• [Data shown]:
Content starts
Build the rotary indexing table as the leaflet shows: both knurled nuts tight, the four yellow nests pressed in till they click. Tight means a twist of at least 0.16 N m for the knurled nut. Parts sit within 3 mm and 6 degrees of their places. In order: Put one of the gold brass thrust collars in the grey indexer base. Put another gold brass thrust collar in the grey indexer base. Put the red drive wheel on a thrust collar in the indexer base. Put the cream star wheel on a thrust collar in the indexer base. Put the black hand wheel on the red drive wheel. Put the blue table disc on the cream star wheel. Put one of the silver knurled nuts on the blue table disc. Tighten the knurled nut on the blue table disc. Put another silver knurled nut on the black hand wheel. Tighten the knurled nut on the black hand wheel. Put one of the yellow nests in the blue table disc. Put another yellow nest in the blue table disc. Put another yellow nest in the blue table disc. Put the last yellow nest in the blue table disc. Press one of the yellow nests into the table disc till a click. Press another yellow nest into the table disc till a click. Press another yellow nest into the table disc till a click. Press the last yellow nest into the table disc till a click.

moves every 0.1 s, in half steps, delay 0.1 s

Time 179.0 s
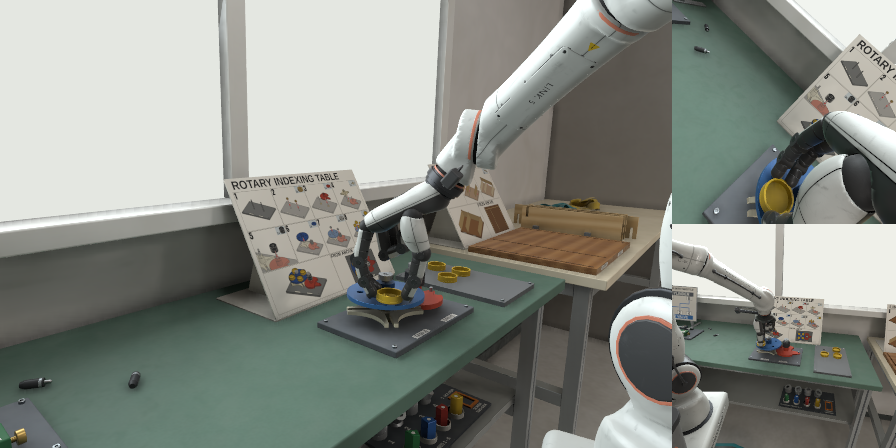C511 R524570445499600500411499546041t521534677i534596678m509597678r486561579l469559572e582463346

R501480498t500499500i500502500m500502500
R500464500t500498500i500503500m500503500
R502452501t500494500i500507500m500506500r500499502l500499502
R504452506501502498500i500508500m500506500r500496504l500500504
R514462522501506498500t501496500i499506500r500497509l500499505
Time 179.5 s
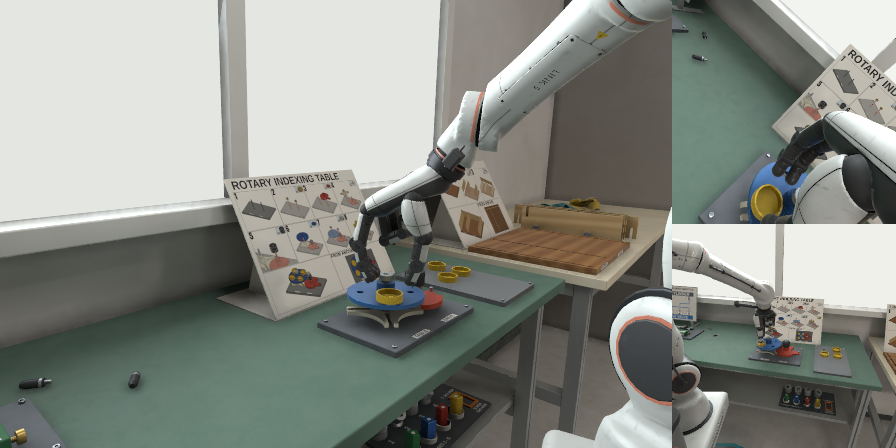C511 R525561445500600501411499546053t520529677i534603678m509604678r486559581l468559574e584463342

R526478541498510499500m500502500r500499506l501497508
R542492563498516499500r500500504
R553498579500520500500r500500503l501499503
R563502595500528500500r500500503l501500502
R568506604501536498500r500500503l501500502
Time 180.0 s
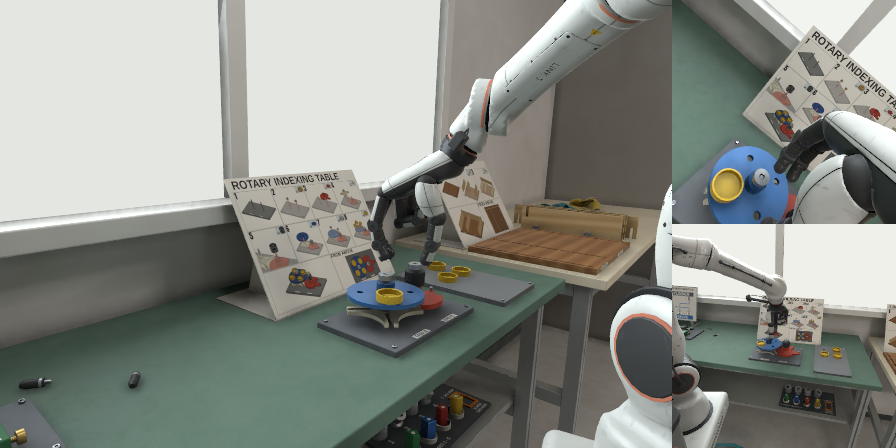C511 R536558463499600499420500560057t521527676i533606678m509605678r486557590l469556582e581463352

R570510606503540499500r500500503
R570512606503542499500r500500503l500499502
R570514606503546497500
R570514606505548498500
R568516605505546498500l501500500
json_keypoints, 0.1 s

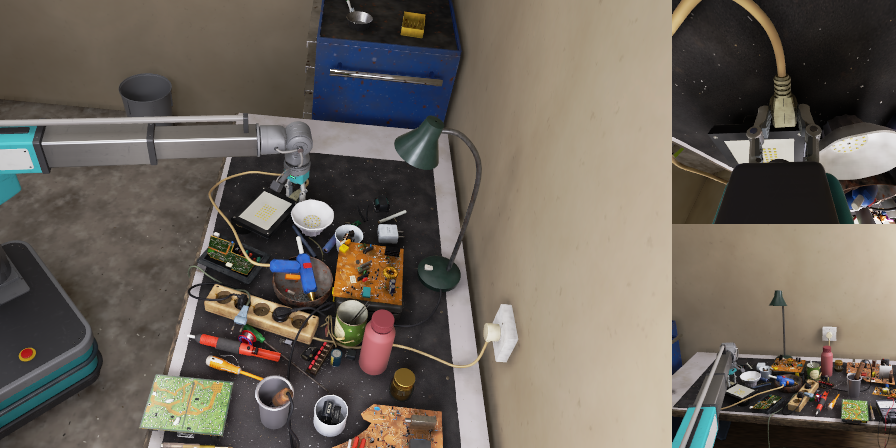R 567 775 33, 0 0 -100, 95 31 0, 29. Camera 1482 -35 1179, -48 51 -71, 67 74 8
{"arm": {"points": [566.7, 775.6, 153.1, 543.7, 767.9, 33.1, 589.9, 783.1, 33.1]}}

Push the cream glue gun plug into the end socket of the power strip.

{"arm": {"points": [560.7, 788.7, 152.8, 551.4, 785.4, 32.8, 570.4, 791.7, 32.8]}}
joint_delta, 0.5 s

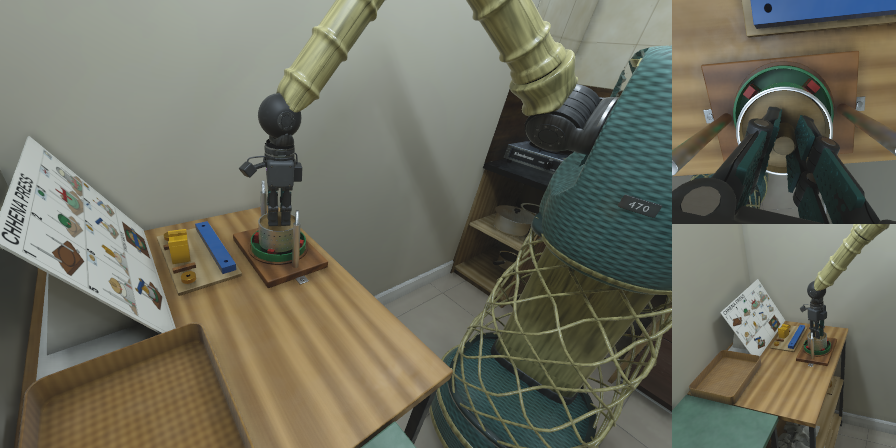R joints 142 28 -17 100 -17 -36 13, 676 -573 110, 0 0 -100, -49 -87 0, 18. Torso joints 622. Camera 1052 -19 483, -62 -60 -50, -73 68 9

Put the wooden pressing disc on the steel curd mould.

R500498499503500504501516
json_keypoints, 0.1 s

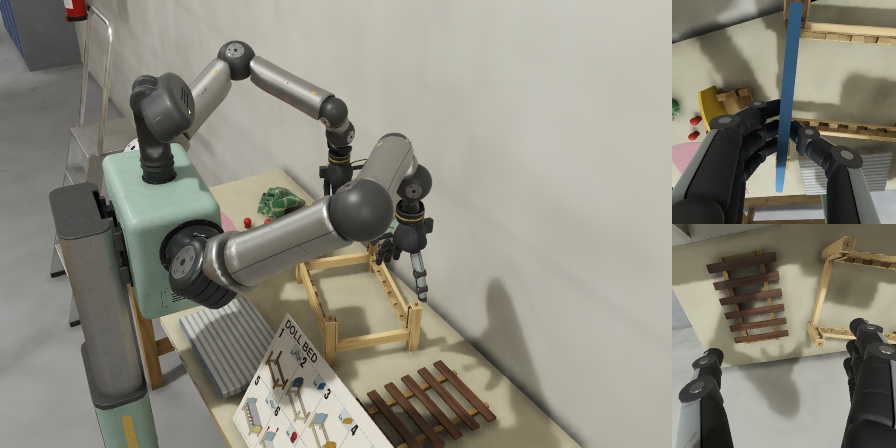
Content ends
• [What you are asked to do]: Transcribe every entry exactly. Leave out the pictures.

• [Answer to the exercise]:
Build the rotary indexing table as the leaflet shows: both knurled nuts tight, the four yellow nests pressed in till they click. Tight means a twist of at least 0.16 N m for the knurled nut. Parts sit within 3 mm and 6 degrees of their places. In order: Put one of the gold brass thrust collars in the grey indexer base. Put another gold brass thrust collar in the grey indexer base. Put the red drive wheel on a thrust collar in the indexer base. Put the cream star wheel on a thrust collar in the indexer base. Put the black hand wheel on the red drive wheel. Put the blue table disc on the cream star wheel. Put one of the silver knurled nuts on the blue table disc. Tighten the knurled nut on the blue table disc. Put another silver knurled nut on the black hand wheel. Tighten the knurled nut on the black hand wheel. Put one of the yellow nests in the blue table disc. Put another yellow nest in the blue table disc. Put another yellow nest in the blue table disc. Put the last yellow nest in the blue table disc. Press one of the yellow nests into the table disc till a click. Press another yellow nest into the table disc till a click. Press another yellow nest into the table disc till a click. Press the last yellow nest into the table disc till a click.

moves every 0.1 s, in half steps, delay 0.1 s

Time 179.0 s
C511 R524570445499600500411499546041t521534677i534596678m509597678r486561579l469559572e582463346

R501480498t500499500i500502500m500502500
R500464500t500498500i500503500m500503500
R502452501t500494500i500507500m500506500r500499502l500499502
R504452506501502498500i500508500m500506500r500496504l500500504
R514462522501506498500t501496500i499506500r500497509l500499505
Time 179.5 s
C511 R525561445500600501411499546053t520529677i534603678m509604678r486559581l468559574e584463342

R526478541498510499500m500502500r500499506l501497508
R542492563498516499500r500500504
R553498579500520500500r500500503l501499503
R563502595500528500500r500500503l501500502
R568506604501536498500r500500503l501500502
Time 180.0 s
C511 R536558463499600499420500560057t521527676i533606678m509605678r486557590l469556582e581463352

R570510606503540499500r500500503
R570512606503542499500r500500503l500499502
R570514606503546497500
R570514606505548498500
R568516605505546498500l501500500
json_keypoints, 0.1 s

R 567 775 33, 0 0 -100, 95 31 0, 29. Camera 1482 -35 1179, -48 51 -71, 67 74 8
{"arm": {"points": [566.7, 775.6, 153.1, 543.7, 767.9, 33.1, 589.9, 783.1, 33.1]}}

Push the cream glue gun plug into the end socket of the power strip.

{"arm": {"points": [560.7, 788.7, 152.8, 551.4, 785.4, 32.8, 570.4, 791.7, 32.8]}}
joint_delta, 0.5 s

R joints 142 28 -17 100 -17 -36 13, 676 -573 110, 0 0 -100, -49 -87 0, 18. Torso joints 622. Camera 1052 -19 483, -62 -60 -50, -73 68 9

Put the wooden pressing disc on the steel curd mould.

R500498499503500504501516
json_keypoints, 0.1 s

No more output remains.